The relatively “recent” history of seed oils

It’s important to keep in mind that it’s only in the last hundred years that seed oils took over our shelves. Before these oils came into existence, humans were mainly using olive oil, butter, tallow and other healthier and more natural options for cooking and baking.

Here’s a brief history lesson on each of the most popular seed oils in the market today:

  1. Canola oil: Canola oil was developed in the 1970s in Canada as a more healthful alternative to traditional rapeseed oil. The name “canola” is derived from “Canadian oil, low acid,” referring to the low levels of erucic acid in the oil. Canola oil gained popularity in the 1980s and 1990s due to its low levels of saturated fat and balanced omega-6 to omega-3 ratio, making it a more heart-healthy option.
  2. Soybean oil: The rise of soybean oil can be attributed to the expansion of the soybean industry in the United States in the early-to-mid 20th century.
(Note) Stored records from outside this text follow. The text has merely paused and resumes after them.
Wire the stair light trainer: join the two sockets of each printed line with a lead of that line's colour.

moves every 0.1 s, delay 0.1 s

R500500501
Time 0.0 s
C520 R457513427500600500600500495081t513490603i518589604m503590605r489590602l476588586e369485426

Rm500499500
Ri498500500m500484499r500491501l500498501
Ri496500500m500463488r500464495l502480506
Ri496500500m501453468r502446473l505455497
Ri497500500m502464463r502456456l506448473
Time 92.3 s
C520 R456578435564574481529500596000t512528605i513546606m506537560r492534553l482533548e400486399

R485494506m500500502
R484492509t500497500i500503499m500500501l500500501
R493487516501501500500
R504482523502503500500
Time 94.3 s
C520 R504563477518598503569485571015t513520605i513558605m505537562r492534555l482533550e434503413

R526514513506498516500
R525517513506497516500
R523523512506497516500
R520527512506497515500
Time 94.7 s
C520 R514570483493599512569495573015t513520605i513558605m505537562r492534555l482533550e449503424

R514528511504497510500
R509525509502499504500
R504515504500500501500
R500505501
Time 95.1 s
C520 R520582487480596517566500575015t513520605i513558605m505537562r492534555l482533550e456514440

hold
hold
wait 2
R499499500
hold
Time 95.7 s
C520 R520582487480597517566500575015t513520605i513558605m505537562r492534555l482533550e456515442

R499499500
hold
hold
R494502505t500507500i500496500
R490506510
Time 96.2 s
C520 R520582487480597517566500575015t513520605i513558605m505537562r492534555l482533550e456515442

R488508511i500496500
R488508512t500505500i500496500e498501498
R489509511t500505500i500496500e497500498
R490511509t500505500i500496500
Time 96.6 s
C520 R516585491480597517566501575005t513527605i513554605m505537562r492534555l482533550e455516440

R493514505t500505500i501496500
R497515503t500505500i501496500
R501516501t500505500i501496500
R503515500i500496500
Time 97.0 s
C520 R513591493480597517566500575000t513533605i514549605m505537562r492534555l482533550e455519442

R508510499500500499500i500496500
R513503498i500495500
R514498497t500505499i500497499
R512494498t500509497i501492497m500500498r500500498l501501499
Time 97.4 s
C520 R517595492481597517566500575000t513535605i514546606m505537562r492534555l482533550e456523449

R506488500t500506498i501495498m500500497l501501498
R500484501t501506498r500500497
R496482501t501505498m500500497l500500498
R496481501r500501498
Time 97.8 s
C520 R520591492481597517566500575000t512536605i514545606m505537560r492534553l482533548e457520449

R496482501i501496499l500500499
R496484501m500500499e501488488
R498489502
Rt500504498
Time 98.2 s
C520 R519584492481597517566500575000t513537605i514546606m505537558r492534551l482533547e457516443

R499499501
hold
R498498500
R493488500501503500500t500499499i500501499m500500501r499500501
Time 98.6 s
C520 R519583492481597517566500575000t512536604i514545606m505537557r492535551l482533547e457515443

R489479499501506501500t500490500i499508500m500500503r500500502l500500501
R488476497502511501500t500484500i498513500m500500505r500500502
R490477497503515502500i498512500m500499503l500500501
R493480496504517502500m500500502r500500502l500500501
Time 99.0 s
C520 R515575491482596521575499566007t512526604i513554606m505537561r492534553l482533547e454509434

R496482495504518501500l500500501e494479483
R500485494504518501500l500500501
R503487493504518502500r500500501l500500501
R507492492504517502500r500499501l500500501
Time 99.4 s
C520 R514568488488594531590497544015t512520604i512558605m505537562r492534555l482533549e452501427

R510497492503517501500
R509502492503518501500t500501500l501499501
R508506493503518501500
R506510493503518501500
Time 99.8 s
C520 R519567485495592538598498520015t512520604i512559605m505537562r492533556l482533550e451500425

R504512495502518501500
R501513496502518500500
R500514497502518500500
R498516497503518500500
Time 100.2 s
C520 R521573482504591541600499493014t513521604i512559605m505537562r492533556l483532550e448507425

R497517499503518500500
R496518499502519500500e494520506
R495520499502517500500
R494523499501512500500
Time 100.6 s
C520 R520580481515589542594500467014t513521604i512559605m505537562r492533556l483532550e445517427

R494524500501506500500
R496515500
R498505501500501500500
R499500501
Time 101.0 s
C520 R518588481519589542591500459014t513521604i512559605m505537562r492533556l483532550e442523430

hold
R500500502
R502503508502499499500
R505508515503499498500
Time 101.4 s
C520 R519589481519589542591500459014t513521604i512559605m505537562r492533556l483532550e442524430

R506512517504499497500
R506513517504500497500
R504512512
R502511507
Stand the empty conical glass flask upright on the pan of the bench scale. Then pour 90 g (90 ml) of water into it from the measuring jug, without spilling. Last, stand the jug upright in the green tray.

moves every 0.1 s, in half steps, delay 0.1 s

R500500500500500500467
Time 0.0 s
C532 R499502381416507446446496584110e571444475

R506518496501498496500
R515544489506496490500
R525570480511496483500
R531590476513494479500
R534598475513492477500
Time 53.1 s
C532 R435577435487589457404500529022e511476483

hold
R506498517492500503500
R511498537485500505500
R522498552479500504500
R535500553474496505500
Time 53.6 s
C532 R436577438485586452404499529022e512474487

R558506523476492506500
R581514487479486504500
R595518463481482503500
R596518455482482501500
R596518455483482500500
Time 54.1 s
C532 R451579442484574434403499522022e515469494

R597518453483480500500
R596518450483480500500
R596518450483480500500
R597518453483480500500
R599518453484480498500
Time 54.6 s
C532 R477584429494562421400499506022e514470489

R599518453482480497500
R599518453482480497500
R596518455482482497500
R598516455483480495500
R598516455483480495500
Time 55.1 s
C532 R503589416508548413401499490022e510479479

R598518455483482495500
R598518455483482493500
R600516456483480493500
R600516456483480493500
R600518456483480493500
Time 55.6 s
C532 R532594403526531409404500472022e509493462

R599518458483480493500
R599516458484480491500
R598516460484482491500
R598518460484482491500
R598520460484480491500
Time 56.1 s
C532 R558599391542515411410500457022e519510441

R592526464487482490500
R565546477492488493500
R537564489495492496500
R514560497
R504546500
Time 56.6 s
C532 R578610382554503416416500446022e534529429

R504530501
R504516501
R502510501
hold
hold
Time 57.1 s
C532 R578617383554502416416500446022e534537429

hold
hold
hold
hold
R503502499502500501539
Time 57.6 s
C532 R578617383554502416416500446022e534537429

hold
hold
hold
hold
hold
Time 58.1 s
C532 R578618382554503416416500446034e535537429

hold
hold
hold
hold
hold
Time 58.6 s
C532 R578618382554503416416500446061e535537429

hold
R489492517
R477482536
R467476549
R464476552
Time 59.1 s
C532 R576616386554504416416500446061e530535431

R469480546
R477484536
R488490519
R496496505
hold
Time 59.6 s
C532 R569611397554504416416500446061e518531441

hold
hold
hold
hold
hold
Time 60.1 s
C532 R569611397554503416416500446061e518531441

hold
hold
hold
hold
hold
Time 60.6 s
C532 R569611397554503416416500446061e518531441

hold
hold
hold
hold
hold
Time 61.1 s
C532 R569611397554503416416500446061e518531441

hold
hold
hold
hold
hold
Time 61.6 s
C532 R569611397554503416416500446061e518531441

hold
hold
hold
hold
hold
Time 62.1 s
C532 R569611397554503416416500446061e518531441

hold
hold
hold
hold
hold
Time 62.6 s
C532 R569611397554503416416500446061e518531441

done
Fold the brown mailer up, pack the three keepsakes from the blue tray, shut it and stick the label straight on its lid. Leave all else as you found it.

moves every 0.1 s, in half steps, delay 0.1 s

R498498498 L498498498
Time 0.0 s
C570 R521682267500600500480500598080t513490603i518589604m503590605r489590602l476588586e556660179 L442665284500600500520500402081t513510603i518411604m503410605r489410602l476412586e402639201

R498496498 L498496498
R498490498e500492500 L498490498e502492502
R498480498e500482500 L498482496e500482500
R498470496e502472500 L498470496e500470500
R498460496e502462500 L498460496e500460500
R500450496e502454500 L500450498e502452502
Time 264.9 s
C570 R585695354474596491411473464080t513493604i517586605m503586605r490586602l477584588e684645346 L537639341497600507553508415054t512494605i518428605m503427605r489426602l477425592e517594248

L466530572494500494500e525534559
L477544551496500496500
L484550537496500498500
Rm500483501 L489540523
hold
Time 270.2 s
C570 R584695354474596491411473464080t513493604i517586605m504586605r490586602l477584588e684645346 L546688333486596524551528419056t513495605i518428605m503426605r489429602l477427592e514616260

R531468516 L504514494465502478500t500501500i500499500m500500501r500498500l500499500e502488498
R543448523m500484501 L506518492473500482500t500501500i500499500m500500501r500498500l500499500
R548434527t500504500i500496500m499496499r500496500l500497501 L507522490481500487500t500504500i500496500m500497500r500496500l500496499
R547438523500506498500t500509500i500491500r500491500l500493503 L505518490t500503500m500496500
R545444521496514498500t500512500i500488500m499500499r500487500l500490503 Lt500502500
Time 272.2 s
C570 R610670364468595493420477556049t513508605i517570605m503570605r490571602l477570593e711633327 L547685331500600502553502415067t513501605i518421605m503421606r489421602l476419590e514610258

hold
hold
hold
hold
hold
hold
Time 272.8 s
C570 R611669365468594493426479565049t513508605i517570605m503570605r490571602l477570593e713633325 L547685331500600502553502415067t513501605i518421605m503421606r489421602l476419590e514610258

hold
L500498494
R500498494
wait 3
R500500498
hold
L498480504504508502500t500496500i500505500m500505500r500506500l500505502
As soybean production increased, so did the production of soybean oil. By the mid-20th century, soybean oil became a staple in American households, used for frying, baking, and as an ingredient in processed foods.
  3. Sunflower oil: Sunflower oil has its origins in Russia, where it was first cultivated for oil production in the 18th century. The commercial production of sunflower oil began in the late 19th century in Russia and expanded to Europe and the United States in the 20th century. Its high smoke point and mild flavor made it suitable for various cooking applications, and it gained popularity in households worldwide.
  4. Safflower oil: The cultivation of safflower dates back thousands of years, but its use as a cooking oil became more common in the mid-20th century. The development of high-oleic safflower oil in the 1960s, with its higher monounsaturated fat content, made it a more attractive option for cooking and as an ingredient in processed foods.
  5. Cottonseed oil: The commercial production of cottonseed oil began in the late 19th century in the United States. By the early 20th century, cottonseed oil was widely used in processed foods, such as margarine and shortening, and as a cooking oil.
  6. Grapeseed oil: Grapeseed oil gained popularity in the late 20th century as a byproduct of the wine industry. Its high smoke point and mild flavor made it an attractive option for salad dressings, sautéing, and other cooking applications.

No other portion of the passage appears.